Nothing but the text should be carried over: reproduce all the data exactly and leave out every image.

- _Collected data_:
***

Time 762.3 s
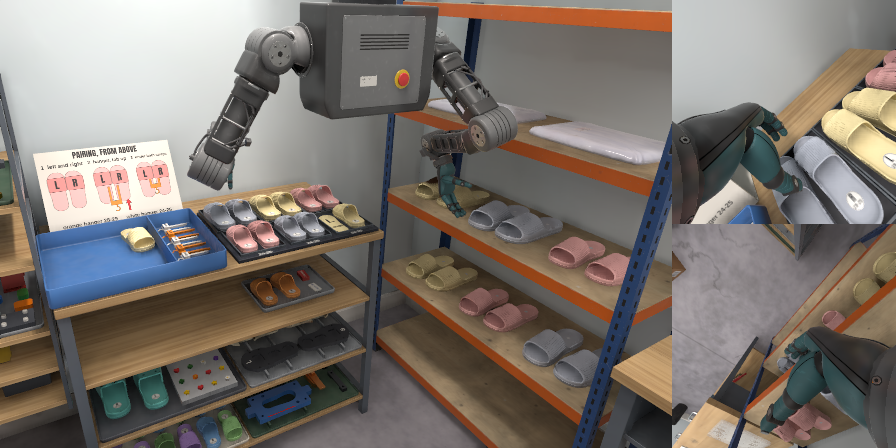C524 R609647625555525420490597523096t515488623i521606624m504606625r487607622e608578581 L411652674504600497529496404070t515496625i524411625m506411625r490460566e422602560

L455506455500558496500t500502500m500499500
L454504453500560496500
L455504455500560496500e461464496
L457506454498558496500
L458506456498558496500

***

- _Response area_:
Time 762.3 s
C524 R609647625555525420490597523096t515488623i521606624m504606625r487607622e608578581 L411652674504600497529496404070t515496625i524411625m506411625r490460566e422602560

L455506455500558496500t500502500m500499500
L454504453500560496500
L455504455500560496500e461464496
L457506454498558496500
L458506456498558496500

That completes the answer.